BLACK PEARL SINGS at the San Diego Repertory Theatre, is a story of Pearl and Susannah, two women who are opposites in every way that find a path to their goals through history and music. This production is a beautiful play that is enhanced by the songs that are woven through it.

Susannah Mullally, played by Allison Spratt Pearce works for the Library of Congress collecting songs that are previously unknown to the general public.. After a male colleague steals her last discovery and leverages it into a cushy professorship at Harvard, Susannah is looking for undiscovered songs in prisons. There she meets Alberta "Pearl" Johnson, played by Minka Wiltz, a woman convicted of killing an ex-boyfriend, but who has songs that may interest this song collector. Susannah has a plan to get Pearl paroled so she can find her lost daughter, as well as helping Susannah achieve her career goals.

Wiltz, is smart, and has a mischievous sense of humor as Pearl. Pearl's love for her family and her heritage are tangible as she shares her songs including spiritual, blues, and African based songs with Susannah. Her pain and distress at trying to find her missing daughter and her wariness at being exploited in this project comes across powerfully as she tries to protect herself and those she loves from further pain. Her Pearl is a survivor, a performer, and someone who knows her worth no matter what circumstance she is in at the moment. Wiltz's stage presence and singing voice are expressive and powerful, and she is just as engaging when singing as she is when she is speaking.

Pearce's Susannah is driven and focused, and her love for the history these songs bring with them shines through. Her moneyed upbringing is shown in her well-mannered reactions, and her ambitions. Her Susannah is empathetic and determined which makes her believable when she says things like, "When a person dies a library is lost," you can feel that she is truly sad at that lost knowledge. Pearce is also a talented singer with a lovely voice and is a worthy match to Wiltz's Pearl.

The slow build to a friendship between these women is believable, but as are the obstacles that the women encounter. The power dynamic between them goes back and forth, Pearl has a song Susannah wants, Susannah can get info Pearl doesn't have, and it continues after they leave the prison. Most notably as Pearl flexes her muscles as the star in their first concert, where Pearl asks for audience participation much to Susannah's alarm.

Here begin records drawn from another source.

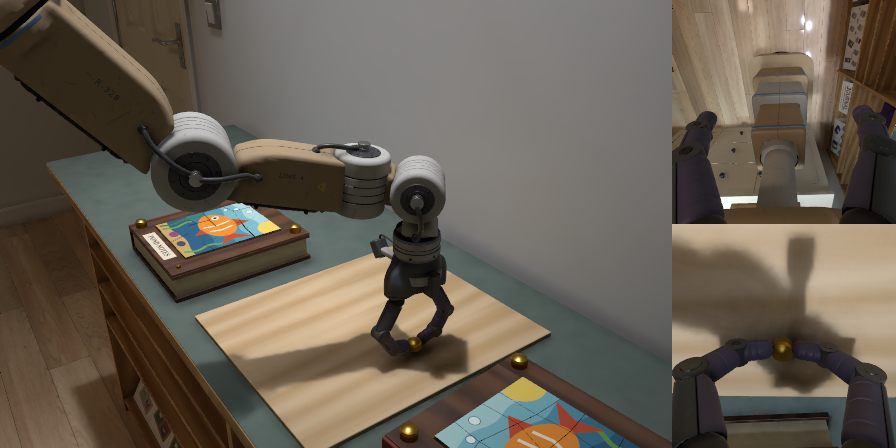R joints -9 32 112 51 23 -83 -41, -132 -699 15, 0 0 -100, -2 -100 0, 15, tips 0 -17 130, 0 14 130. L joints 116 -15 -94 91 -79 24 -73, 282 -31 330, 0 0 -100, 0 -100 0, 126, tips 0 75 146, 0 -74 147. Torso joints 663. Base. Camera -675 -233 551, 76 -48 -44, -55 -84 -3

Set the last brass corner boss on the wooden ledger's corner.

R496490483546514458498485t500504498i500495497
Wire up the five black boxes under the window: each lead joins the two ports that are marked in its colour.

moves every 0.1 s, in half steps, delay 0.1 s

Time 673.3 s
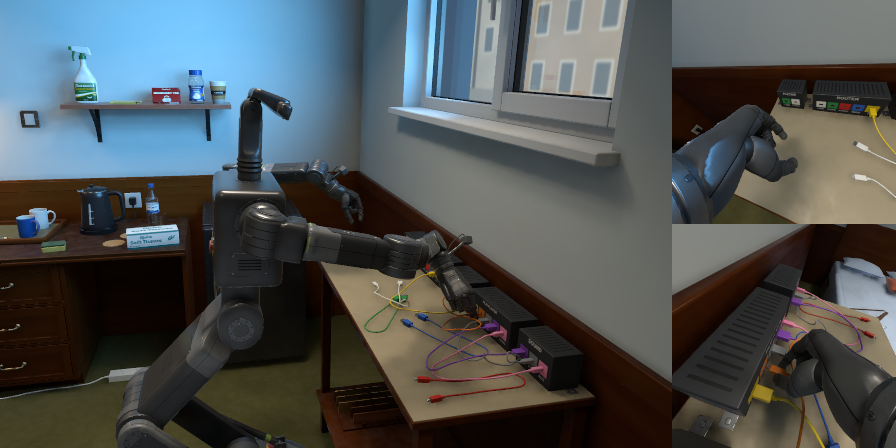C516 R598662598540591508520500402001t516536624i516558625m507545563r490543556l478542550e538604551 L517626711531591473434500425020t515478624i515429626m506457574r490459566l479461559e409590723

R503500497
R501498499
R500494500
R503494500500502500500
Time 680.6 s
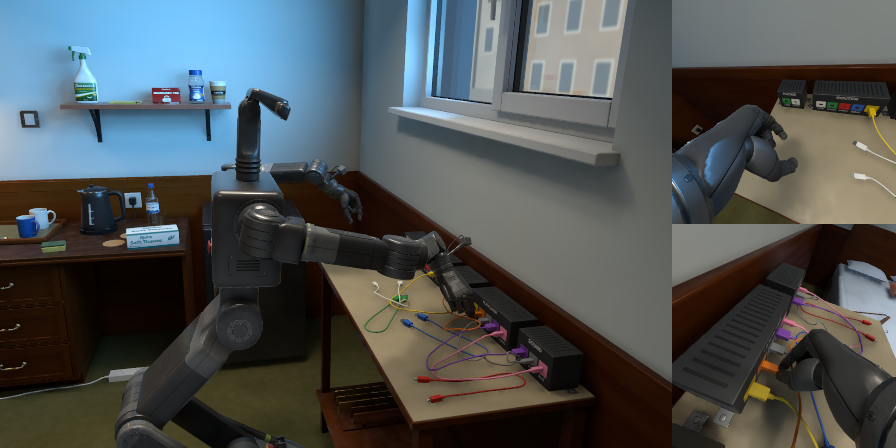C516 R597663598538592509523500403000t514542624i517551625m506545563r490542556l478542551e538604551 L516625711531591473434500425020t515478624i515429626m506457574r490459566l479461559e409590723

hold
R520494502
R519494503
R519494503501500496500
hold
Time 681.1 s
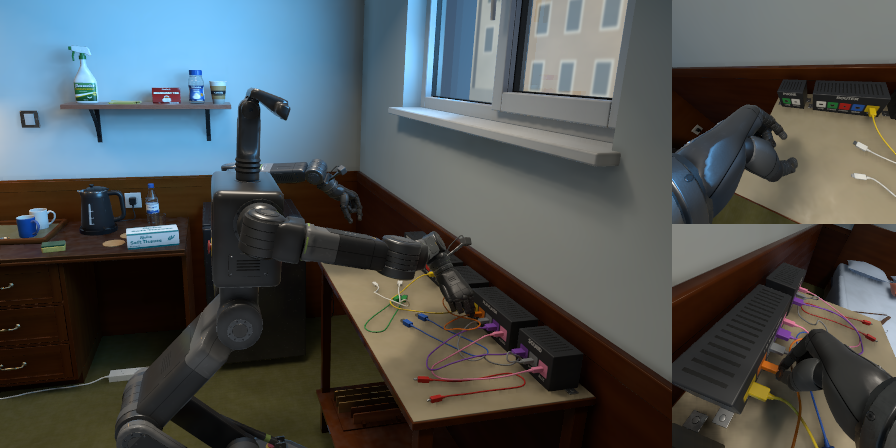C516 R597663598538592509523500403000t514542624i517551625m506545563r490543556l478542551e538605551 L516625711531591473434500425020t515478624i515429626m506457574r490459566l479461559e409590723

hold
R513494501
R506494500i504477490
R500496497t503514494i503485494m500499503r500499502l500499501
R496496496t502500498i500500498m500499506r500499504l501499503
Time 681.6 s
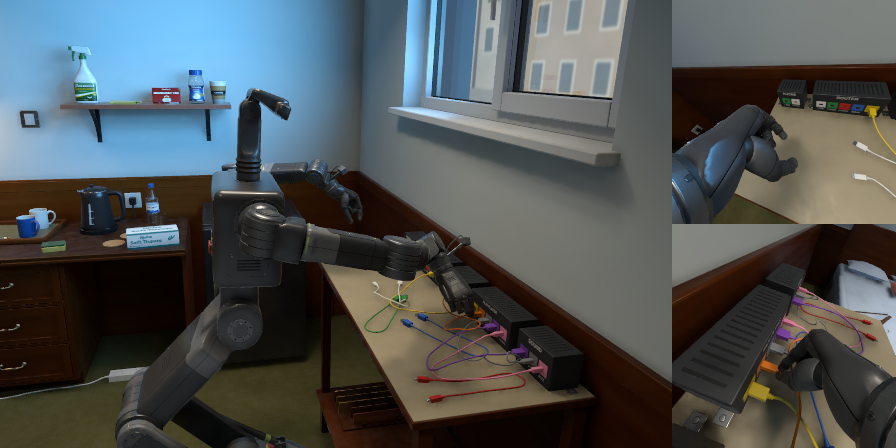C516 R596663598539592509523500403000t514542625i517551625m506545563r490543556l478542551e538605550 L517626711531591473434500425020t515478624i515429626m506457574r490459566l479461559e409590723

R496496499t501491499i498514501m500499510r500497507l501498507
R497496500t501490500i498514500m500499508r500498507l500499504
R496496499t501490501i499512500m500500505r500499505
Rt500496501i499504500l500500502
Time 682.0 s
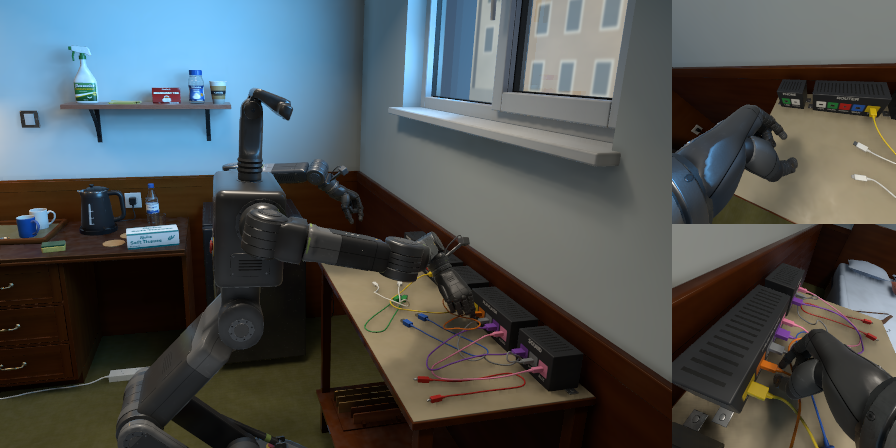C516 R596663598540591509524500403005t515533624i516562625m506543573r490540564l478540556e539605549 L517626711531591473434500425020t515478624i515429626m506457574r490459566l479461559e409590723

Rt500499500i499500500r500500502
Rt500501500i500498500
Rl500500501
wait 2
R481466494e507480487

While both women know they are facing obstacles, the play takes care to acknowledge while they may share many similarities. They are not equals in how the world interacts with them; one is obstructed by racism and one by sexism.

Directed by Thomas W. Jones II, this play keeps a lyrical feeling between the dialogue and the songs, which helps this show flow between them easily. Even as it touches upon racism, intolerance, sexism, in these women's stories this show still feels hopeful and does not feel heavy or weighed down by them.

Sound design by Matt Lescault-Wood helps drive home the story and atmosphere as it works in sync as the story plays out onstage. The projections by Victoria Petrovich, combined with the lighting by Sherrice Mojgani work together effectively establish a sense of time and place. All of this plays out on a versatile set by Sean Fanning.

Sadly, for a show set in the 1930's there are still so many parallels to present day that it makes this play less a comment on history and more a applicable than any of us should want to admit. Luckily, Minka Wiltz and Alison Spratt Pearce are both up to the challenge of telling the stories of these two dynamic women.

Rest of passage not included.